Building Scalable Distributed Systems - Pt. 3
Proxies and Load balancers are the last piece of this thread. They are the most
important component to make applications able to scale: here we’re not talking about
load in terms of I/O like the previous post, but we’re talking about the management of
the access, the policies to be applied on the applications in order to correctly handle
a great number of requests.
So let’s start from the proxy component.
The first thing we need to mention is the collapsed forwarding.
Imagine there is a request for the same data across several nodes, and that piece of
data is not in the cache.
If that request is routed thought the proxy, then all of those requests can be collapsed
into one, which means we only have to read the disk once; this is similar to a cache, but
instead of storing the data/document like a cache, it is optimizing the requests or calls
for those documents and acting as a proxy for those clients.

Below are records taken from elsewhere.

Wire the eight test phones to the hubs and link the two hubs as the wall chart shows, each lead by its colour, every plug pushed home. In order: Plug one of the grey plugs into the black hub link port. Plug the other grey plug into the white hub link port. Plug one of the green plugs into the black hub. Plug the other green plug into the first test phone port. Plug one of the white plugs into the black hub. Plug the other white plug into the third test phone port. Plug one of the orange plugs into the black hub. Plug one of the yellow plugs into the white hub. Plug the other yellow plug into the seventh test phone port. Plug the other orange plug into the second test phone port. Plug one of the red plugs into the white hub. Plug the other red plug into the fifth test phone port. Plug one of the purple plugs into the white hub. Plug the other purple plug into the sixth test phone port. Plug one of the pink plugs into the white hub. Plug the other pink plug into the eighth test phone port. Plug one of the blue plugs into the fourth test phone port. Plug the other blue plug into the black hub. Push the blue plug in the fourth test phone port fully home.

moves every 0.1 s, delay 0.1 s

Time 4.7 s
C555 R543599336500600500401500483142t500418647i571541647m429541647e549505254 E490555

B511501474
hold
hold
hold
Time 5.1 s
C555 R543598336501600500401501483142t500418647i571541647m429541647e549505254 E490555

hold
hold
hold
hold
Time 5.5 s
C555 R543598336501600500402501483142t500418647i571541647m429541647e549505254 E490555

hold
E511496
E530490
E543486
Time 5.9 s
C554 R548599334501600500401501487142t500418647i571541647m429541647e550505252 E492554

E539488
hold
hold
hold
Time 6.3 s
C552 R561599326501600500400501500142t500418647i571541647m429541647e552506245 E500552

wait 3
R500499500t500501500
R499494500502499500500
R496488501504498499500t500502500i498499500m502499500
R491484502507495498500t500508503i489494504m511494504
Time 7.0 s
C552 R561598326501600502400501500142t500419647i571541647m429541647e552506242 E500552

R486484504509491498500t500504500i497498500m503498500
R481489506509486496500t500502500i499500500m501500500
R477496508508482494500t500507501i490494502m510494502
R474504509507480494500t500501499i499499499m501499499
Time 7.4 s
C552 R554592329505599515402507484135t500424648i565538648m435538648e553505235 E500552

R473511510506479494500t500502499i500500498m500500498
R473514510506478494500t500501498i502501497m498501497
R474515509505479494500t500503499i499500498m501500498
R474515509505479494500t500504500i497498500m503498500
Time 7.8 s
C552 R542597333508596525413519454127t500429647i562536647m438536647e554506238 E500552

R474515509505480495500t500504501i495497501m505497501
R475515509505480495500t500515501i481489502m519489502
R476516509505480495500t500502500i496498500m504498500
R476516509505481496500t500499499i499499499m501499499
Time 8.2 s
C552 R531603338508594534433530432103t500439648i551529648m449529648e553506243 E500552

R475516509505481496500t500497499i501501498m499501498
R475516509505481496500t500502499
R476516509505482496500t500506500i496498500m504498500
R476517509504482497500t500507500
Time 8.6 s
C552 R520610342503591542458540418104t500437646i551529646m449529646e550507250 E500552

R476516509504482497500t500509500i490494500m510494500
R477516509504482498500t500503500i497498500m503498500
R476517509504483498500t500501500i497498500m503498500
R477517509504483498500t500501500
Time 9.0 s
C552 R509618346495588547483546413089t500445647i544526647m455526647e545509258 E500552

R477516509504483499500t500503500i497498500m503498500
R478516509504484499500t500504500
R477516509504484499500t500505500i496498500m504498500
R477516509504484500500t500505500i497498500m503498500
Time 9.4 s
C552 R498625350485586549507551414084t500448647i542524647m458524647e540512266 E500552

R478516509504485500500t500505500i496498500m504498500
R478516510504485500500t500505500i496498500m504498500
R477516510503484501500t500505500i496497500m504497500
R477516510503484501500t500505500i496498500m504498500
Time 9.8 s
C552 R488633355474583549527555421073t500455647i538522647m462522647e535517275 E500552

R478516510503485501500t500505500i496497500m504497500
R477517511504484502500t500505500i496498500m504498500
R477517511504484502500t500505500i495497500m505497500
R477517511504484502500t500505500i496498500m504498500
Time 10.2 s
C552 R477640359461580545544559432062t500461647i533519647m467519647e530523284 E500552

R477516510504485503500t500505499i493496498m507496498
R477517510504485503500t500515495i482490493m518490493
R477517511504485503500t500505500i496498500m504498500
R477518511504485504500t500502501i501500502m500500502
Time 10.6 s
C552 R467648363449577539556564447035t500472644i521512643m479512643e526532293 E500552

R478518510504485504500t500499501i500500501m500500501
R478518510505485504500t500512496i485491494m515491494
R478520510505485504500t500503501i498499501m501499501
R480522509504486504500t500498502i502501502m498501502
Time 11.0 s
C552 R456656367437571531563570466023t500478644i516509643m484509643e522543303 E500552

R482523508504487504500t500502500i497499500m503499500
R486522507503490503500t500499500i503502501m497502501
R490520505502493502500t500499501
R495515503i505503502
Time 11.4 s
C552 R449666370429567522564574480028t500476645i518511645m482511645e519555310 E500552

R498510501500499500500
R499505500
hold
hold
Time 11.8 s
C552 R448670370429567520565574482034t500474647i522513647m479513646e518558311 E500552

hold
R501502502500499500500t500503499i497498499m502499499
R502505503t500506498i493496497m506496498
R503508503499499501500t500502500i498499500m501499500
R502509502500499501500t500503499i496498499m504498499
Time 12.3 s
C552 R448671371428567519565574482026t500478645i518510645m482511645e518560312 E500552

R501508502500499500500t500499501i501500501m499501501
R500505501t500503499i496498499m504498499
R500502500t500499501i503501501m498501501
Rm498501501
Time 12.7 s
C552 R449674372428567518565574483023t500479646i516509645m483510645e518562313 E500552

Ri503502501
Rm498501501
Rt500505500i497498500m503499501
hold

Another great way to use the proxy is to not just collapse requests for the same data, but
also to collapse requests for data that is spatially close together in the origin store.
The last consideration to do with the proxies is that starting from Nginx as a reverse proxy, there are many options to consider; Squid and Varnish have both been road tested and are widely used in many production Web sites. These proxy solutions offer many optimizations to make the most of client-server communication. Installing one of these as a reverse proxy at the Web server layer can improve Web server performance considerably, reducing the amount of work required to handle incoming client requests.
Finally, now we can go deeply into the last critical piece of every distributed system: we’re talking about load balancers. Their main purpose is to handle a lot of simultaneous connections and route those connections to one of the request nodes, allowing the system to scale to service more requests by just adding nodes. In a distributed system, load balancers are often found at the very front of the system, such that all incoming requests are routed accordingly. In a complex distributed system, it is not uncommon for a request to be routed to multiple load balancers before reach the backend system.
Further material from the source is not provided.